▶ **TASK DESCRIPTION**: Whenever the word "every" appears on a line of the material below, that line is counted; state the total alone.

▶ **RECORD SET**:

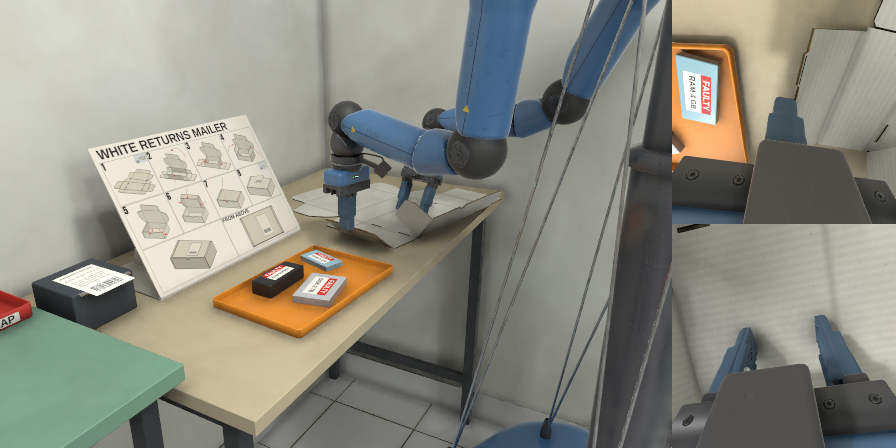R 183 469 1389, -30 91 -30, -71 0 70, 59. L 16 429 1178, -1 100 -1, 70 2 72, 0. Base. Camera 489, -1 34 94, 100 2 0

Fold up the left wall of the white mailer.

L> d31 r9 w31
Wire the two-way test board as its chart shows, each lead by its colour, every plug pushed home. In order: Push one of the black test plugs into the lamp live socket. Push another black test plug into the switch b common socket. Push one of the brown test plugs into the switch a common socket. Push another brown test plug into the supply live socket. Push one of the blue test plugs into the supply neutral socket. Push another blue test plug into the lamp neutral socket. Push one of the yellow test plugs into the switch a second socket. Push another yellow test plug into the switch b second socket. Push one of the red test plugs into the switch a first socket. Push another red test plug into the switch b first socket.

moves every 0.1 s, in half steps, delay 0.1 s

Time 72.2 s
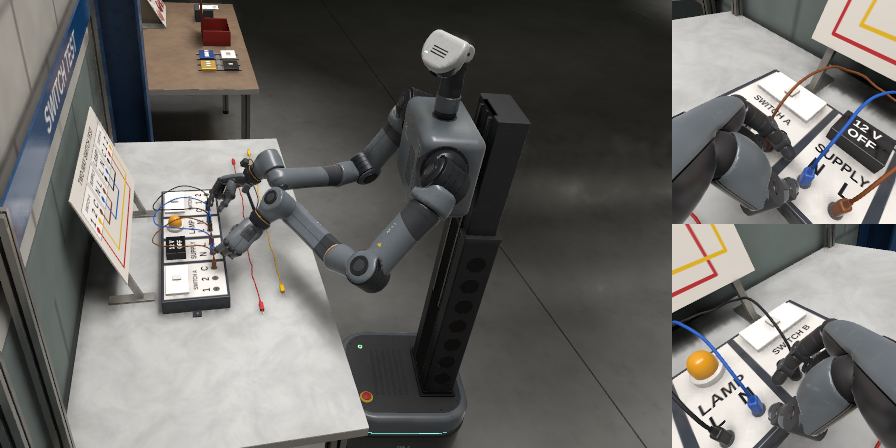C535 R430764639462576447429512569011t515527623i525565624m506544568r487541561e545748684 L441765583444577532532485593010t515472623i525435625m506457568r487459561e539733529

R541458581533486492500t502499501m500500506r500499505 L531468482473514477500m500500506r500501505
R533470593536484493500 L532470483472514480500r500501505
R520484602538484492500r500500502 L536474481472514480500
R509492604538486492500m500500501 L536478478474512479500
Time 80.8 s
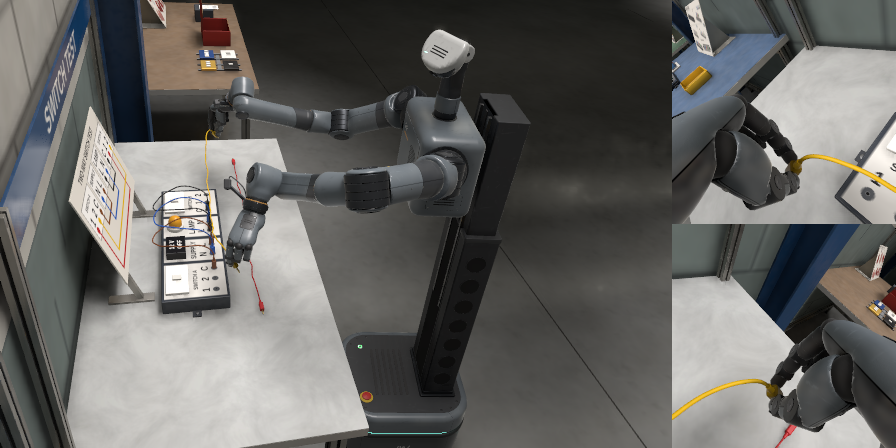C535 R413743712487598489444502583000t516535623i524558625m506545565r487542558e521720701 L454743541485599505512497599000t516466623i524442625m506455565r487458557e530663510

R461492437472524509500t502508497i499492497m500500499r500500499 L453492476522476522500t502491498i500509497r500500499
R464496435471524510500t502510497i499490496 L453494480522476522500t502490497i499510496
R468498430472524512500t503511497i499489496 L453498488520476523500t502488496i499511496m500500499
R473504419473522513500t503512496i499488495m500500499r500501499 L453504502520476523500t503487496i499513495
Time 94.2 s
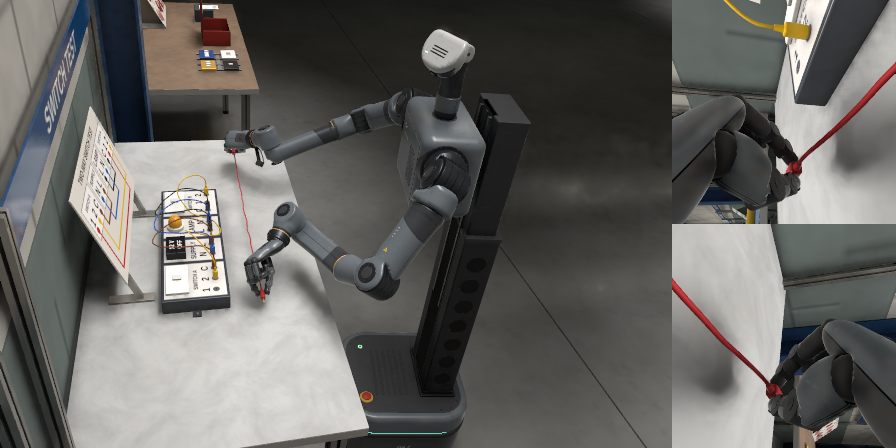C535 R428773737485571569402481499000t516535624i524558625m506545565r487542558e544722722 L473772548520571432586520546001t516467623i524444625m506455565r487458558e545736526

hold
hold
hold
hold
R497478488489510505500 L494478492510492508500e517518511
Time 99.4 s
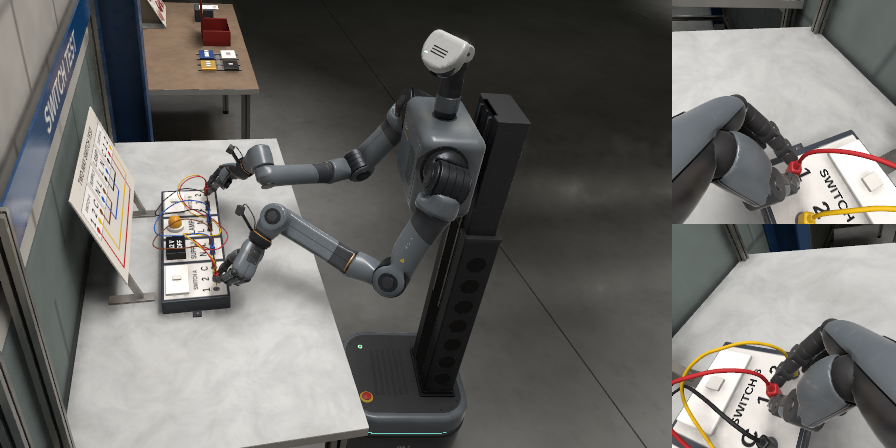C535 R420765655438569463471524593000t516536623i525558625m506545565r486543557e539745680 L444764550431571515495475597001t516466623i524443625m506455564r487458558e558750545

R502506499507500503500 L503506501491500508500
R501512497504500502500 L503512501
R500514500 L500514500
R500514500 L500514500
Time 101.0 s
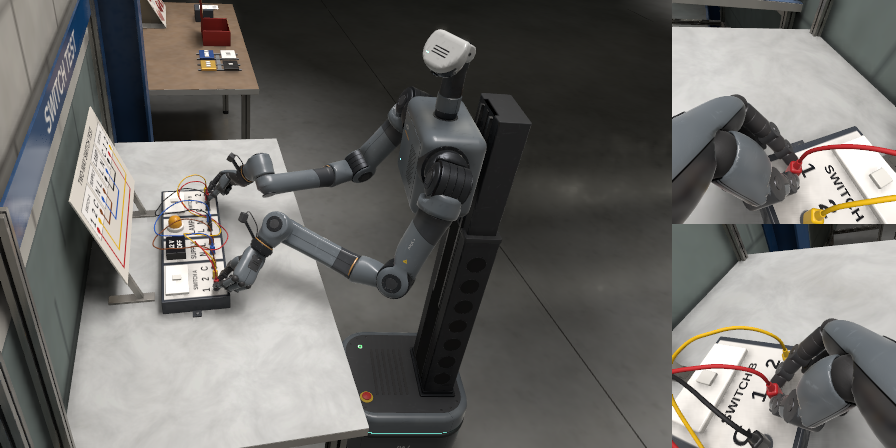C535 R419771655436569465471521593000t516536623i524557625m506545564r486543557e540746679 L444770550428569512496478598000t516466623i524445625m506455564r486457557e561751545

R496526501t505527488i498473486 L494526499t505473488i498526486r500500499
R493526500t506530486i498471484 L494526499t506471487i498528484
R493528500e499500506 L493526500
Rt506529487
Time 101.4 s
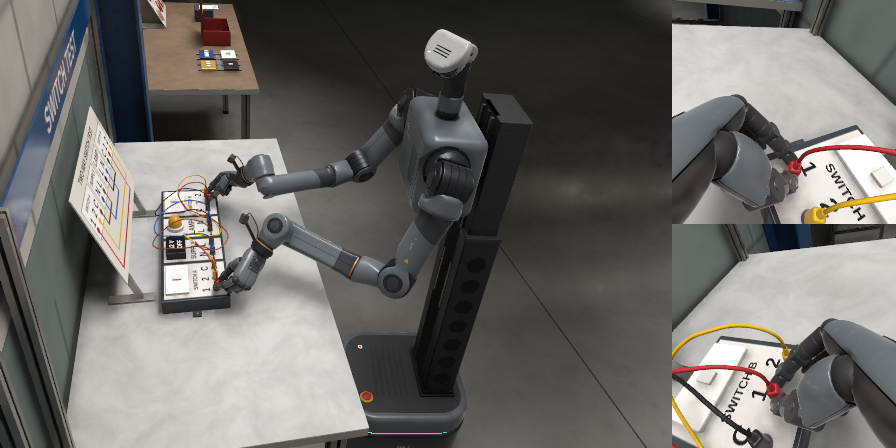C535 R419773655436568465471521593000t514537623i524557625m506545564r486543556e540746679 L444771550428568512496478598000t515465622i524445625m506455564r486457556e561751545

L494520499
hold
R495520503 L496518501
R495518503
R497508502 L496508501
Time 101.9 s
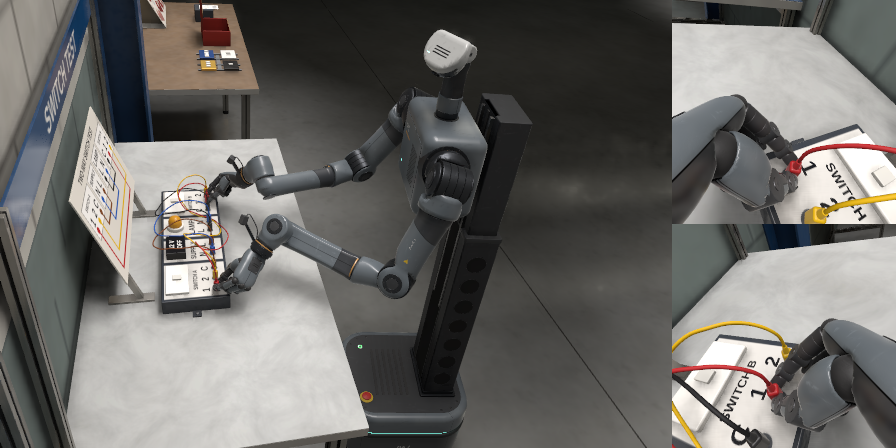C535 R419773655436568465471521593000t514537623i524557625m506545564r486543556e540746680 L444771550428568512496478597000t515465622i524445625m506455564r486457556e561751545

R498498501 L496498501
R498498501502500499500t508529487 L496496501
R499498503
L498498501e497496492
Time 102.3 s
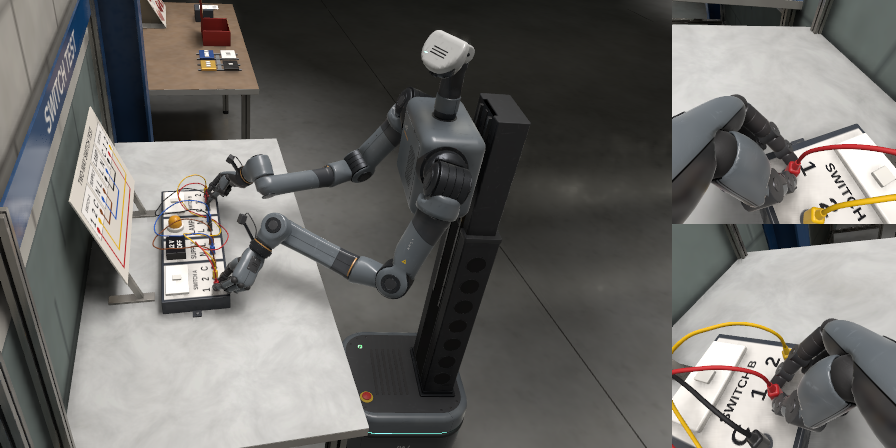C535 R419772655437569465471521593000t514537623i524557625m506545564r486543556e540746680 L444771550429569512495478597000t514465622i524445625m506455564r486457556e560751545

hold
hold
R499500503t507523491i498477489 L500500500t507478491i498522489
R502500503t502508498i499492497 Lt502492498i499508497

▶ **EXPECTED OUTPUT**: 2